Benson Industries Employees Union-ALU-TUCP vs. Benson Industries, Inc., 732 SCRA 318, G.R.
No. 200746 August 6, 2014

Respondent Benson Industries (BI) is the employer and Petitioner Benson Industries Employees
Union (BIEU) is the Employee-Union. BI sent its employees a notice informing them of their
intended termination from employement due to the closure and cessation of the bussiness
operations.The employees, through BIEU, filed a notice of strike, but i did not push through
because an amicalbe settlement was occured, in which the parties agreed that BI will pay its
employees separation pay, computed 15 days for every year service. Petitioners proffered a
claim for payment of additional separation pat at the rate of 4 days for every year of service,
invoking their Collective Bargaining Agreement (CBA). BI countered that the law does not require
them to pay separation benefits when the closure is due to serious losses, pursuant to Art. 297
of the Labor Code.

Issue:

Whether or not the additional separation pay be given to the employees pursuant to the CBA.

Held:

Yes.

The obligation to pay separation beenefits in this case, is not sourced for law but from the
contract, which is the CBA.

Article 297 of the Labor Code for the reason that the said provision explicitly requires the same
only when the closure is not due to serious business losses; conversely, the obligation is
maintained when the employer’s closure is not due to serious business losses. For a similar
exemption to obtain against a contract, such as a CBA, the tenor of the parties’ agreement ought
to be similar to the law’s tenor. When the parties, however, agree to deviate therefrom, and
unqualifiedly covenant the payment of separation benefits irrespective of the employer’s
financial position, then the obligatory force of that contract prevails and its terms should be
carried out to its full effect. Verily, it is fundamental that obligations arising from contracts have
the force of law between the contracting parties and thus should be complied with in good faith,
the only limitation being that these stipulations, clauses, terms and conditions are not contrary
to law, morals, public order or public policy.

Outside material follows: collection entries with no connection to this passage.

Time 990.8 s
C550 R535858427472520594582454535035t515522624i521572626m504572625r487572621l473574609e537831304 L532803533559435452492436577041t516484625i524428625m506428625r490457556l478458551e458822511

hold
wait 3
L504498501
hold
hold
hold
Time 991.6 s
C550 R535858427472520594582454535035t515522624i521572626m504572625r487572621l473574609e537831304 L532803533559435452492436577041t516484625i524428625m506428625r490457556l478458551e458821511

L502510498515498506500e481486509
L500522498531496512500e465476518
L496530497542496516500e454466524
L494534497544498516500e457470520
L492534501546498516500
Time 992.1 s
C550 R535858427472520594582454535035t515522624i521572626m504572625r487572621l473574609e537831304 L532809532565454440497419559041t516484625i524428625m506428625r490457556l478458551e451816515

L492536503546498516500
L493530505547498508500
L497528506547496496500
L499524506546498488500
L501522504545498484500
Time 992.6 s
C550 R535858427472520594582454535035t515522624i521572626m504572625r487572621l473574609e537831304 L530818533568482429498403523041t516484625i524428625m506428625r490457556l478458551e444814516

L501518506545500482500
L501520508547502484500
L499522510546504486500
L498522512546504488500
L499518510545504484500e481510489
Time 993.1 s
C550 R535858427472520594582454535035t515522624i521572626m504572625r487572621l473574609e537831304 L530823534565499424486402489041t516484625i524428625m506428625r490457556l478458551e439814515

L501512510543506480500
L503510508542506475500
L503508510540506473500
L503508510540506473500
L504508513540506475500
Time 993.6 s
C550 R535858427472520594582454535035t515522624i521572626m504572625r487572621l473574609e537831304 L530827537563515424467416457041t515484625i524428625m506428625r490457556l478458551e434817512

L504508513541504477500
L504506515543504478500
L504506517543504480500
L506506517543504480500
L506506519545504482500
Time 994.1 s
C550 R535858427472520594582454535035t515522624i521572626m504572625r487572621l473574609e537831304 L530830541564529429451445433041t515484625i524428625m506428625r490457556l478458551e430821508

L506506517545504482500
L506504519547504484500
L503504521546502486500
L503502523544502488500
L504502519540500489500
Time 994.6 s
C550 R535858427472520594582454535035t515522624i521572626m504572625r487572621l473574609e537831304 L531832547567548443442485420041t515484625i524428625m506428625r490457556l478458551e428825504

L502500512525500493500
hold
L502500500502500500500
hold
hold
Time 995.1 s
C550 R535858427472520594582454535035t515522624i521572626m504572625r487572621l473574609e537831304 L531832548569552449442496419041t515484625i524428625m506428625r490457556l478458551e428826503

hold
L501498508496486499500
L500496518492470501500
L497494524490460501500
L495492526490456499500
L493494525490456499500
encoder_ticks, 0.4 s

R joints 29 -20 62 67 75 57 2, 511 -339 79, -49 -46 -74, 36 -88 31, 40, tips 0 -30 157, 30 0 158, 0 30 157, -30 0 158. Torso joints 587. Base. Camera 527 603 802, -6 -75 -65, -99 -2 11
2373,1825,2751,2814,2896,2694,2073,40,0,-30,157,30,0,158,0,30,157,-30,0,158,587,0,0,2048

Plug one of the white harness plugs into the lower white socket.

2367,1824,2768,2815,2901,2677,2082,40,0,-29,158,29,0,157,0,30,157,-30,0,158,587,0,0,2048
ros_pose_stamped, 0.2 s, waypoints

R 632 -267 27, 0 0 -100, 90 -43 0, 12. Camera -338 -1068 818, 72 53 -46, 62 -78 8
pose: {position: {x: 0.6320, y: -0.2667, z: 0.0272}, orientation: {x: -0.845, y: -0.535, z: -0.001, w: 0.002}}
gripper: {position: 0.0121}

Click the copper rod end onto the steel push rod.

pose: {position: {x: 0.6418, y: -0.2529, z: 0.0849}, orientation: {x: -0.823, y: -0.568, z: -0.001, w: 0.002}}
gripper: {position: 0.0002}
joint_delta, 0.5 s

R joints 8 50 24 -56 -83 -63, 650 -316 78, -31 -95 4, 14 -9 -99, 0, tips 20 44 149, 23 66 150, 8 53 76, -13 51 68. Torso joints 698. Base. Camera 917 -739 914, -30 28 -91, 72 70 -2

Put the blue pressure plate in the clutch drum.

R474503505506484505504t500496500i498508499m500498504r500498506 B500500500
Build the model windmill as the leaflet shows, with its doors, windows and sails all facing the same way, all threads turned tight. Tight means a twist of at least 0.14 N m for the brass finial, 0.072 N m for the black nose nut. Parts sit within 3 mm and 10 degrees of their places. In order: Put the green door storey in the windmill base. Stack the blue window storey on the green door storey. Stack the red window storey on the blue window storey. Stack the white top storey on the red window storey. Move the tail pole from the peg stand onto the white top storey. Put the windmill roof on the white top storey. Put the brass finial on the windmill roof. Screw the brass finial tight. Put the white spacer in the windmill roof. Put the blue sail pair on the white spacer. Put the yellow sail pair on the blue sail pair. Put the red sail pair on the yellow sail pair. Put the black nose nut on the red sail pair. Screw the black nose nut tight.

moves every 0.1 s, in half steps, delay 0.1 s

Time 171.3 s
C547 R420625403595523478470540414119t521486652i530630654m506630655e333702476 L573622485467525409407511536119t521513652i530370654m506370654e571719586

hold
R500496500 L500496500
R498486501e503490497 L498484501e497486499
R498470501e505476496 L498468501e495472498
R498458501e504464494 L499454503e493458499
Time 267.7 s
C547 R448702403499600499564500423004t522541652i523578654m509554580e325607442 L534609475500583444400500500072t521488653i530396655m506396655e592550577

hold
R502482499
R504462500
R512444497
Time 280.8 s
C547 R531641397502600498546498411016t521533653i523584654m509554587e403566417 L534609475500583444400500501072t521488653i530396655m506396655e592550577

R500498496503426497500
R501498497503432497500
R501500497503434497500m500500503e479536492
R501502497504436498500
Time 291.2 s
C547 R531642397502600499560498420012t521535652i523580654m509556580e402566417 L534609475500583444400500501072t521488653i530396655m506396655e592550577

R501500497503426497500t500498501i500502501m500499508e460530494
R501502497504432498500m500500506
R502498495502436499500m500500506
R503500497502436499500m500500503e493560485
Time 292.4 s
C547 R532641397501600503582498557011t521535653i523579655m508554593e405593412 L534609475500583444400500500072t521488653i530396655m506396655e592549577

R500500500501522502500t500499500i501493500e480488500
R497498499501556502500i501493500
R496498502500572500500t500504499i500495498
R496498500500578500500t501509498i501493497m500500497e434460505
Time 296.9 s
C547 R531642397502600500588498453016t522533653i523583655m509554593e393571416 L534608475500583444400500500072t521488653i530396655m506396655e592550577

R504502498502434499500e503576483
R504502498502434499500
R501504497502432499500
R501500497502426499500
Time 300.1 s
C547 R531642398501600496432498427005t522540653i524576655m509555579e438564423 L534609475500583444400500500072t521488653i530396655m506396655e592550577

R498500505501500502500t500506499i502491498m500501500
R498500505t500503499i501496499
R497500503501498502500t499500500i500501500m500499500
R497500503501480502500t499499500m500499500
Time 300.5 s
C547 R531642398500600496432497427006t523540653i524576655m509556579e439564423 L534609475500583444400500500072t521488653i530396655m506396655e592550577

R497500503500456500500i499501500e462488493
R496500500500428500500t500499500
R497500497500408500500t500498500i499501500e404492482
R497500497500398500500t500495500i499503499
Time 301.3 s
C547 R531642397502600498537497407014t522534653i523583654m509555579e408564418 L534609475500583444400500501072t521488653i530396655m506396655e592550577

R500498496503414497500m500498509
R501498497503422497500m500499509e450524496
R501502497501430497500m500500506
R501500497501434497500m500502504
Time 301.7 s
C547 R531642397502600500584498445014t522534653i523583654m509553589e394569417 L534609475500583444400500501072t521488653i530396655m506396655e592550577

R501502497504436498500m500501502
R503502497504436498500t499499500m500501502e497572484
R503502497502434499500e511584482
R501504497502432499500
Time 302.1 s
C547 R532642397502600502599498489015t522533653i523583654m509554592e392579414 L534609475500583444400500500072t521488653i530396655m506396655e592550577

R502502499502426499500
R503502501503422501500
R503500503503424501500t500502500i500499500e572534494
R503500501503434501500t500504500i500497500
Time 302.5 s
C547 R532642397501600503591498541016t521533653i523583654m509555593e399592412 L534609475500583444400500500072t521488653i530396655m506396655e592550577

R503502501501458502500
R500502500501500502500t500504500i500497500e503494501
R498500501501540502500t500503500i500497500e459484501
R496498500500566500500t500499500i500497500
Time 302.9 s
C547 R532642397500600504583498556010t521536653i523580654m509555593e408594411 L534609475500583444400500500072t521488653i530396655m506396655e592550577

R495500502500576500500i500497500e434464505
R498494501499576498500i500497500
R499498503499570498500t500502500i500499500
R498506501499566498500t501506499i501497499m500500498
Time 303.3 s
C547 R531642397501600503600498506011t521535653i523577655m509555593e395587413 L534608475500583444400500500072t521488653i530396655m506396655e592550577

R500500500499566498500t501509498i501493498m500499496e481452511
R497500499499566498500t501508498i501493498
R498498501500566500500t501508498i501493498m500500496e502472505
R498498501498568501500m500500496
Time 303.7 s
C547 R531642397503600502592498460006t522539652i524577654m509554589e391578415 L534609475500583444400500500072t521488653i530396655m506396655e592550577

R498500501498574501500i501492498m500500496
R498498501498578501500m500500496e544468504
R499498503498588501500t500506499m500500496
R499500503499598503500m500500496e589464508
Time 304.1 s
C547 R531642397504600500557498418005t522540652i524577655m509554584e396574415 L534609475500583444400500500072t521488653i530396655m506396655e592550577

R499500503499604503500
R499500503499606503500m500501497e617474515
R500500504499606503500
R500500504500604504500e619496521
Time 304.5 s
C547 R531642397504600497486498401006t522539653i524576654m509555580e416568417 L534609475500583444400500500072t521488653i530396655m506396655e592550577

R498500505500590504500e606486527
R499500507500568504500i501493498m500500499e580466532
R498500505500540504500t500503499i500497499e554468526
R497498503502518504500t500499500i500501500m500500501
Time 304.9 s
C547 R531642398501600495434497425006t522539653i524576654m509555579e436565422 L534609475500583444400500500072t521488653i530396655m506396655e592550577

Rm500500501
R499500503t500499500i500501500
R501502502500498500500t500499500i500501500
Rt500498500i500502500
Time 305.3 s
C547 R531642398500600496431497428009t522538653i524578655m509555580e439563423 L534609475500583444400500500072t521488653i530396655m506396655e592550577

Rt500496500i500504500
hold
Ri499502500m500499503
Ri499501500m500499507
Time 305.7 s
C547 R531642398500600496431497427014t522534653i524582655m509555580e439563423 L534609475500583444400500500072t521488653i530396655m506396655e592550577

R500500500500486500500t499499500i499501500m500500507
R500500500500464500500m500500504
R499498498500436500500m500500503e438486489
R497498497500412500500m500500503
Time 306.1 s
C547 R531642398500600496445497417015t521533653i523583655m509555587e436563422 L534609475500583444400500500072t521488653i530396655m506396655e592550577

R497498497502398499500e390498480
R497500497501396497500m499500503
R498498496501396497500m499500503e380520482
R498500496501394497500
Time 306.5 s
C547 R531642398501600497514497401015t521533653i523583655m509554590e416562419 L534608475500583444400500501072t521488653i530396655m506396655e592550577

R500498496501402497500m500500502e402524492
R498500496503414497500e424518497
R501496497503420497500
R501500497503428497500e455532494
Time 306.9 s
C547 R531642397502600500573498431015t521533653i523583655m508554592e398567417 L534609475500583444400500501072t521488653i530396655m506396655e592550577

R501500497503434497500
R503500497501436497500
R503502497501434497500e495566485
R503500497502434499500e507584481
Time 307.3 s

It is a familiar and fundamental doctrine in labor law that the CBA is the law between the parties
and they are obliged to comply with its provisions. This principle stands strong and true in the
case at bar.

A collective bargaining agreement refers to the negotiated contract between a legitimate labor
organization and the employer concerning wages, hours of work and all other terms and
conditions of employment in a bargaining unit. As in all contracts, the parties in a CBA may
establish such stipulations, clauses, terms and conditions as they may deem convenient provided
these are not contrary to law, morals, good customs, public order or public policy. Thus, where
the CBA is clear and unambiguous, it becomes the law between the parties and compliance
therewith is mandated by the express policy of the law.

In this case, it was not found that the CBA is not contrary to law, morals, good customs, public
order of public polict, thus it is valid and substisting, and therefore employer is required to pay
the benefits.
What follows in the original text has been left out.